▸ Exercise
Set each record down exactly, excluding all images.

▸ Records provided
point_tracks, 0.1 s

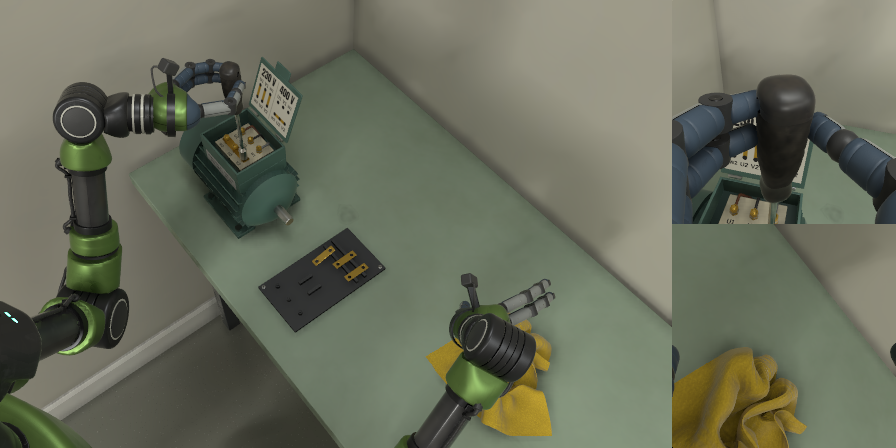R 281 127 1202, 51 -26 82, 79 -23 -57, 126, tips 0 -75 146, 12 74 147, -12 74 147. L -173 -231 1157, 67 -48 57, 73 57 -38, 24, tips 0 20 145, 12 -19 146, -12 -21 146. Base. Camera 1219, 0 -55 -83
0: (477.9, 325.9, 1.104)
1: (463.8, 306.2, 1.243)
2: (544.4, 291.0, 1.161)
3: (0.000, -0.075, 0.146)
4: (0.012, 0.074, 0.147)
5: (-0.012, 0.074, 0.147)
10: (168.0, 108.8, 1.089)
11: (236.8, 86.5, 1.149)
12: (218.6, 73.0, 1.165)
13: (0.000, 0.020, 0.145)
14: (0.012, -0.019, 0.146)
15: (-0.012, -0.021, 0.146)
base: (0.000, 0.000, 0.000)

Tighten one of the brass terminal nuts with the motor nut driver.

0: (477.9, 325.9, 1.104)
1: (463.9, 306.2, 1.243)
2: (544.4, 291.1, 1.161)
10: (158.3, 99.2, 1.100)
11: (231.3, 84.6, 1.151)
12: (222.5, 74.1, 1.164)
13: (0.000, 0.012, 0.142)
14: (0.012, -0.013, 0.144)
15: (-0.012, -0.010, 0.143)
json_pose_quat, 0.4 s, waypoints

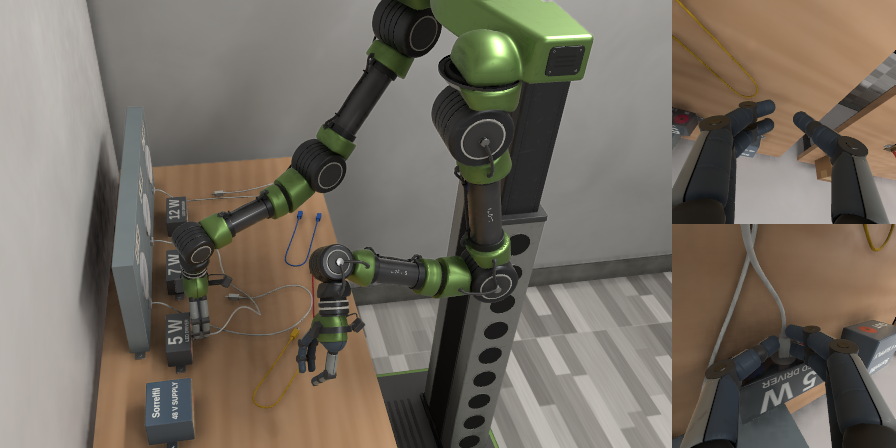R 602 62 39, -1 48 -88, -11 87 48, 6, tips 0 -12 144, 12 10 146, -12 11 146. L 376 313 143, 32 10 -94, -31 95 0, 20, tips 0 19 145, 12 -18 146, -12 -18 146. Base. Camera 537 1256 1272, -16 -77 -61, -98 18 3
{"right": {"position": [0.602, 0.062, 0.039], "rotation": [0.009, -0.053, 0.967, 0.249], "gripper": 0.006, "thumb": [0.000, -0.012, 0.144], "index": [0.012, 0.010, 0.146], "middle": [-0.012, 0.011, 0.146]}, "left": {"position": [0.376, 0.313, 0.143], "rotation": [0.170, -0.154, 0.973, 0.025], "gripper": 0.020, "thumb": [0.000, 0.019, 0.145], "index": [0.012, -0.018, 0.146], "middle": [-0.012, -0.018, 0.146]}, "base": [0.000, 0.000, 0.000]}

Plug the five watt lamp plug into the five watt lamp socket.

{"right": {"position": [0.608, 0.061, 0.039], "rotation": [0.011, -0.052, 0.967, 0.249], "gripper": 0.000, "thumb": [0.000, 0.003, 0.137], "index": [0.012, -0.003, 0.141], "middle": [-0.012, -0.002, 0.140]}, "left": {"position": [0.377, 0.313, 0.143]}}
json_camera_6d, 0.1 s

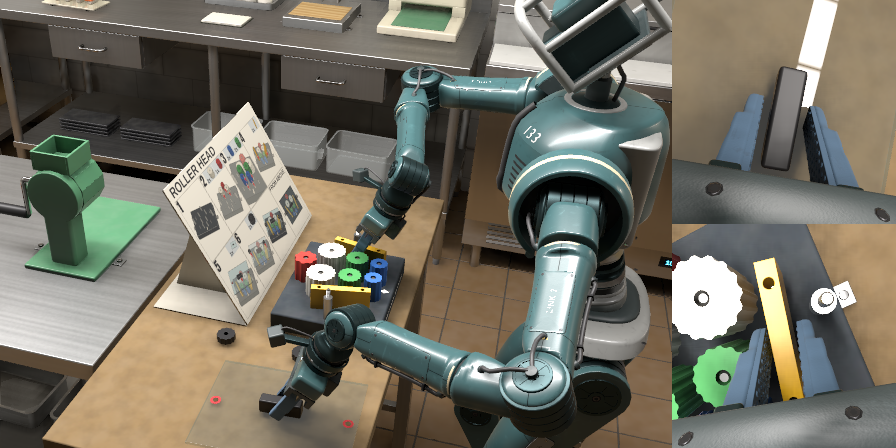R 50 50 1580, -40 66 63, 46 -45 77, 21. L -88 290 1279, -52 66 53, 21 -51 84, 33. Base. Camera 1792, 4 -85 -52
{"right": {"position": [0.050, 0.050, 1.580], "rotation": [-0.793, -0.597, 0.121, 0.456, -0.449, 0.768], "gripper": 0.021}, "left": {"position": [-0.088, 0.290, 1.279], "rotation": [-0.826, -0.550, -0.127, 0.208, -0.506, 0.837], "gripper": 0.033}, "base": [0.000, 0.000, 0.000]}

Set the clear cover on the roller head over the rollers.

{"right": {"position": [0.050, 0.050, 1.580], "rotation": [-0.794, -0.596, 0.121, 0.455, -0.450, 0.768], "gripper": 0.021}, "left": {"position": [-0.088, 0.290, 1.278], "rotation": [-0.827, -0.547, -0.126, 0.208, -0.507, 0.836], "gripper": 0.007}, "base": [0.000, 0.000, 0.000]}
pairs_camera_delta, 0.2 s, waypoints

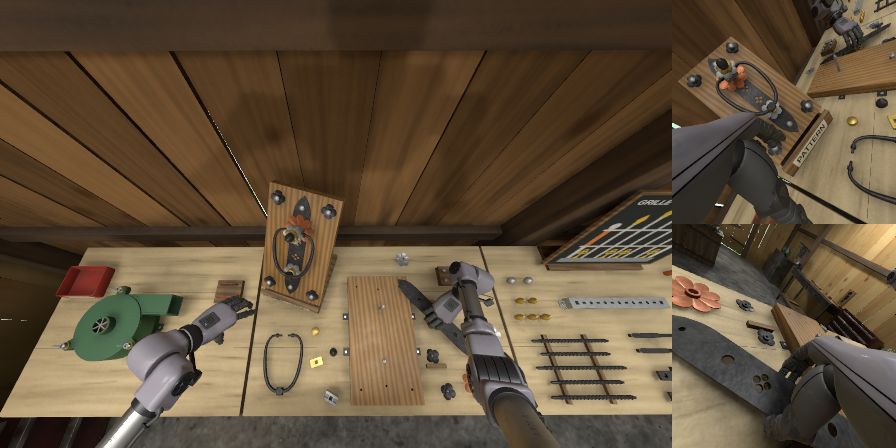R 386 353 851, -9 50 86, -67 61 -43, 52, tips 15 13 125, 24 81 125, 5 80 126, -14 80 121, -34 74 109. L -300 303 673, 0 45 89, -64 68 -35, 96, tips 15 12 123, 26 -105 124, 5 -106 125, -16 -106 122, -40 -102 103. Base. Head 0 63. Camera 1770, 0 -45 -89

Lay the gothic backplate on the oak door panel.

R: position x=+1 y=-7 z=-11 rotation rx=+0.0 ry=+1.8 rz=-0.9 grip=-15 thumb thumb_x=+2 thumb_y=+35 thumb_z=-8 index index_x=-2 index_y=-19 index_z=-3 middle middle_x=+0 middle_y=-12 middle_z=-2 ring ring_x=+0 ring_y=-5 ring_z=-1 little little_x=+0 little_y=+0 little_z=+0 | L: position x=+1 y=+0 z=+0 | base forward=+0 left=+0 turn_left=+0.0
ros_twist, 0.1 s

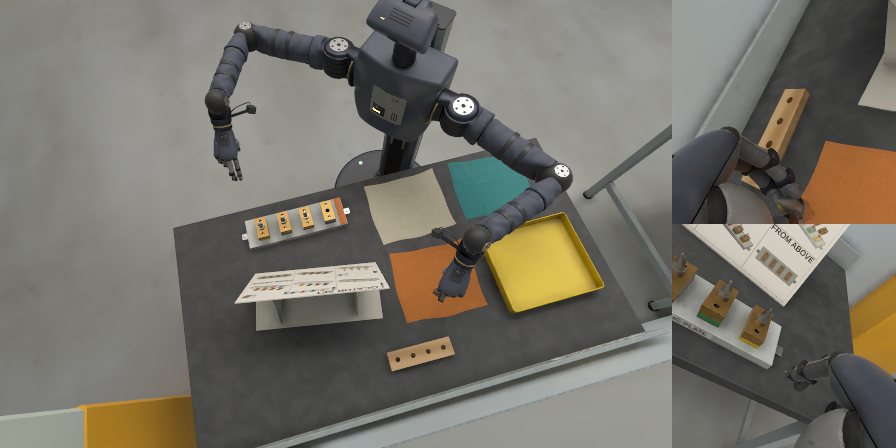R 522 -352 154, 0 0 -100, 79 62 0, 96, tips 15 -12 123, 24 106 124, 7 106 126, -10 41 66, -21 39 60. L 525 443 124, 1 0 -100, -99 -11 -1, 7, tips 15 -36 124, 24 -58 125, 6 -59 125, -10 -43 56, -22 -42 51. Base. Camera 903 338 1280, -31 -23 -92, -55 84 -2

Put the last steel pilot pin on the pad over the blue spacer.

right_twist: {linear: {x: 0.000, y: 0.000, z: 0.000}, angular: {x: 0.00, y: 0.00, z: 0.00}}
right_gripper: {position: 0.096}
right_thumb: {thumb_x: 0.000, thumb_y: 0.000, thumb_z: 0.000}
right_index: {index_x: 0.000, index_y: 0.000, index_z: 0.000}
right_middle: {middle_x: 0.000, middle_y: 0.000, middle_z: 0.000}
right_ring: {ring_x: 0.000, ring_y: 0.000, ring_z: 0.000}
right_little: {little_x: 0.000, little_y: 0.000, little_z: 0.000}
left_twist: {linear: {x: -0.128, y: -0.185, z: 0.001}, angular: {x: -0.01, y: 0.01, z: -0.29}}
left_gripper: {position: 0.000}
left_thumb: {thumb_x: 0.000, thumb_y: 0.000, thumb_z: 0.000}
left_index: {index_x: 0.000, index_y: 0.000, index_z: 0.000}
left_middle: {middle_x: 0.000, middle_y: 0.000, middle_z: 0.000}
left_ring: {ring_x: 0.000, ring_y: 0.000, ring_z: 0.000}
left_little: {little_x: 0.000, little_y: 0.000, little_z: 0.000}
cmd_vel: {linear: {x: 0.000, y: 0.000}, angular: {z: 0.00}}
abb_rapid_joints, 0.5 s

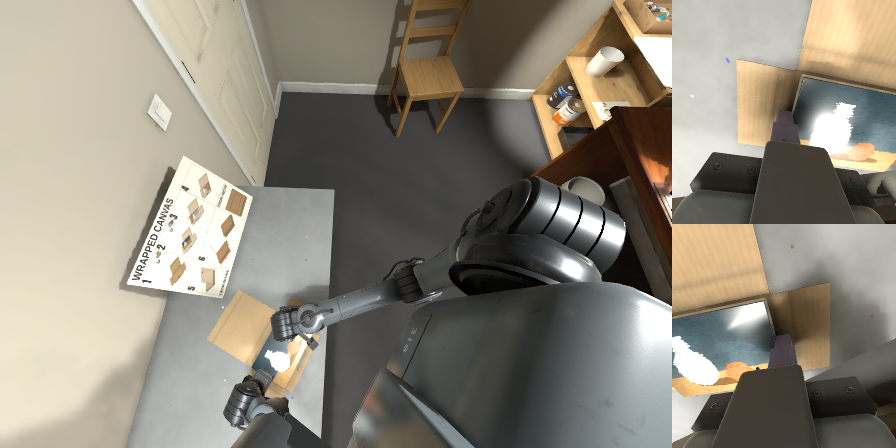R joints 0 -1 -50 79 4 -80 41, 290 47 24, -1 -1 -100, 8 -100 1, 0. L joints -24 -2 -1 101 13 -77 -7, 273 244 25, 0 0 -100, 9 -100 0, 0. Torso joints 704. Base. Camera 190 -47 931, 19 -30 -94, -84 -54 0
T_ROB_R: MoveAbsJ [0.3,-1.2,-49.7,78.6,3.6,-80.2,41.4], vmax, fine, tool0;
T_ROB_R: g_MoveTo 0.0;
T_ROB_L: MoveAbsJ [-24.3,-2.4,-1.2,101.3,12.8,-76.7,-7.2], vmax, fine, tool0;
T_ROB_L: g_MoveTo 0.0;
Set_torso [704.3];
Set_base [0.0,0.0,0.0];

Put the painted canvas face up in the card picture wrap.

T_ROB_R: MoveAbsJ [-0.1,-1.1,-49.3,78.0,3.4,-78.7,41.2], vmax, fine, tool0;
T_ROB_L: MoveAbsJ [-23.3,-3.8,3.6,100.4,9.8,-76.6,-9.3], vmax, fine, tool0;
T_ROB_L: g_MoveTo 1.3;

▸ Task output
point_tracks, 0.1 s

R 281 127 1202, 51 -26 82, 79 -23 -57, 126, tips 0 -75 146, 12 74 147, -12 74 147. L -173 -231 1157, 67 -48 57, 73 57 -38, 24, tips 0 20 145, 12 -19 146, -12 -21 146. Base. Camera 1219, 0 -55 -83
0: (477.9, 325.9, 1.104)
1: (463.8, 306.2, 1.243)
2: (544.4, 291.0, 1.161)
3: (0.000, -0.075, 0.146)
4: (0.012, 0.074, 0.147)
5: (-0.012, 0.074, 0.147)
10: (168.0, 108.8, 1.089)
11: (236.8, 86.5, 1.149)
12: (218.6, 73.0, 1.165)
13: (0.000, 0.020, 0.145)
14: (0.012, -0.019, 0.146)
15: (-0.012, -0.021, 0.146)
base: (0.000, 0.000, 0.000)

Tighten one of the brass terminal nuts with the motor nut driver.

0: (477.9, 325.9, 1.104)
1: (463.9, 306.2, 1.243)
2: (544.4, 291.1, 1.161)
10: (158.3, 99.2, 1.100)
11: (231.3, 84.6, 1.151)
12: (222.5, 74.1, 1.164)
13: (0.000, 0.012, 0.142)
14: (0.012, -0.013, 0.144)
15: (-0.012, -0.010, 0.143)
json_pose_quat, 0.4 s, waypoints

R 602 62 39, -1 48 -88, -11 87 48, 6, tips 0 -12 144, 12 10 146, -12 11 146. L 376 313 143, 32 10 -94, -31 95 0, 20, tips 0 19 145, 12 -18 146, -12 -18 146. Base. Camera 537 1256 1272, -16 -77 -61, -98 18 3
{"right": {"position": [0.602, 0.062, 0.039], "rotation": [0.009, -0.053, 0.967, 0.249], "gripper": 0.006, "thumb": [0.000, -0.012, 0.144], "index": [0.012, 0.010, 0.146], "middle": [-0.012, 0.011, 0.146]}, "left": {"position": [0.376, 0.313, 0.143], "rotation": [0.170, -0.154, 0.973, 0.025], "gripper": 0.020, "thumb": [0.000, 0.019, 0.145], "index": [0.012, -0.018, 0.146], "middle": [-0.012, -0.018, 0.146]}, "base": [0.000, 0.000, 0.000]}

Plug the five watt lamp plug into the five watt lamp socket.

{"right": {"position": [0.608, 0.061, 0.039], "rotation": [0.011, -0.052, 0.967, 0.249], "gripper": 0.000, "thumb": [0.000, 0.003, 0.137], "index": [0.012, -0.003, 0.141], "middle": [-0.012, -0.002, 0.140]}, "left": {"position": [0.377, 0.313, 0.143]}}
json_camera_6d, 0.1 s

R 50 50 1580, -40 66 63, 46 -45 77, 21. L -88 290 1279, -52 66 53, 21 -51 84, 33. Base. Camera 1792, 4 -85 -52
{"right": {"position": [0.050, 0.050, 1.580], "rotation": [-0.793, -0.597, 0.121, 0.456, -0.449, 0.768], "gripper": 0.021}, "left": {"position": [-0.088, 0.290, 1.279], "rotation": [-0.826, -0.550, -0.127, 0.208, -0.506, 0.837], "gripper": 0.033}, "base": [0.000, 0.000, 0.000]}

Set the clear cover on the roller head over the rollers.

{"right": {"position": [0.050, 0.050, 1.580], "rotation": [-0.794, -0.596, 0.121, 0.455, -0.450, 0.768], "gripper": 0.021}, "left": {"position": [-0.088, 0.290, 1.278], "rotation": [-0.827, -0.547, -0.126, 0.208, -0.507, 0.836], "gripper": 0.007}, "base": [0.000, 0.000, 0.000]}
pairs_camera_delta, 0.2 s, waypoints

R 386 353 851, -9 50 86, -67 61 -43, 52, tips 15 13 125, 24 81 125, 5 80 126, -14 80 121, -34 74 109. L -300 303 673, 0 45 89, -64 68 -35, 96, tips 15 12 123, 26 -105 124, 5 -106 125, -16 -106 122, -40 -102 103. Base. Head 0 63. Camera 1770, 0 -45 -89

Lay the gothic backplate on the oak door panel.

R: position x=+1 y=-7 z=-11 rotation rx=+0.0 ry=+1.8 rz=-0.9 grip=-15 thumb thumb_x=+2 thumb_y=+35 thumb_z=-8 index index_x=-2 index_y=-19 index_z=-3 middle middle_x=+0 middle_y=-12 middle_z=-2 ring ring_x=+0 ring_y=-5 ring_z=-1 little little_x=+0 little_y=+0 little_z=+0 | L: position x=+1 y=+0 z=+0 | base forward=+0 left=+0 turn_left=+0.0
ros_twist, 0.1 s

R 522 -352 154, 0 0 -100, 79 62 0, 96, tips 15 -12 123, 24 106 124, 7 106 126, -10 41 66, -21 39 60. L 525 443 124, 1 0 -100, -99 -11 -1, 7, tips 15 -36 124, 24 -58 125, 6 -59 125, -10 -43 56, -22 -42 51. Base. Camera 903 338 1280, -31 -23 -92, -55 84 -2

Put the last steel pilot pin on the pad over the blue spacer.

right_twist: {linear: {x: 0.000, y: 0.000, z: 0.000}, angular: {x: 0.00, y: 0.00, z: 0.00}}
right_gripper: {position: 0.096}
right_thumb: {thumb_x: 0.000, thumb_y: 0.000, thumb_z: 0.000}
right_index: {index_x: 0.000, index_y: 0.000, index_z: 0.000}
right_middle: {middle_x: 0.000, middle_y: 0.000, middle_z: 0.000}
right_ring: {ring_x: 0.000, ring_y: 0.000, ring_z: 0.000}
right_little: {little_x: 0.000, little_y: 0.000, little_z: 0.000}
left_twist: {linear: {x: -0.128, y: -0.185, z: 0.001}, angular: {x: -0.01, y: 0.01, z: -0.29}}
left_gripper: {position: 0.000}
left_thumb: {thumb_x: 0.000, thumb_y: 0.000, thumb_z: 0.000}
left_index: {index_x: 0.000, index_y: 0.000, index_z: 0.000}
left_middle: {middle_x: 0.000, middle_y: 0.000, middle_z: 0.000}
left_ring: {ring_x: 0.000, ring_y: 0.000, ring_z: 0.000}
left_little: {little_x: 0.000, little_y: 0.000, little_z: 0.000}
cmd_vel: {linear: {x: 0.000, y: 0.000}, angular: {z: 0.00}}
abb_rapid_joints, 0.5 s

R joints 0 -1 -50 79 4 -80 41, 290 47 24, -1 -1 -100, 8 -100 1, 0. L joints -24 -2 -1 101 13 -77 -7, 273 244 25, 0 0 -100, 9 -100 0, 0. Torso joints 704. Base. Camera 190 -47 931, 19 -30 -94, -84 -54 0
T_ROB_R: MoveAbsJ [0.3,-1.2,-49.7,78.6,3.6,-80.2,41.4], vmax, fine, tool0;
T_ROB_R: g_MoveTo 0.0;
T_ROB_L: MoveAbsJ [-24.3,-2.4,-1.2,101.3,12.8,-76.7,-7.2], vmax, fine, tool0;
T_ROB_L: g_MoveTo 0.0;
Set_torso [704.3];
Set_base [0.0,0.0,0.0];

Put the painted canvas face up in the card picture wrap.

T_ROB_R: MoveAbsJ [-0.1,-1.1,-49.3,78.0,3.4,-78.7,41.2], vmax, fine, tool0;
T_ROB_L: MoveAbsJ [-23.3,-3.8,3.6,100.4,9.8,-76.6,-9.3], vmax, fine, tool0;
T_ROB_L: g_MoveTo 1.3;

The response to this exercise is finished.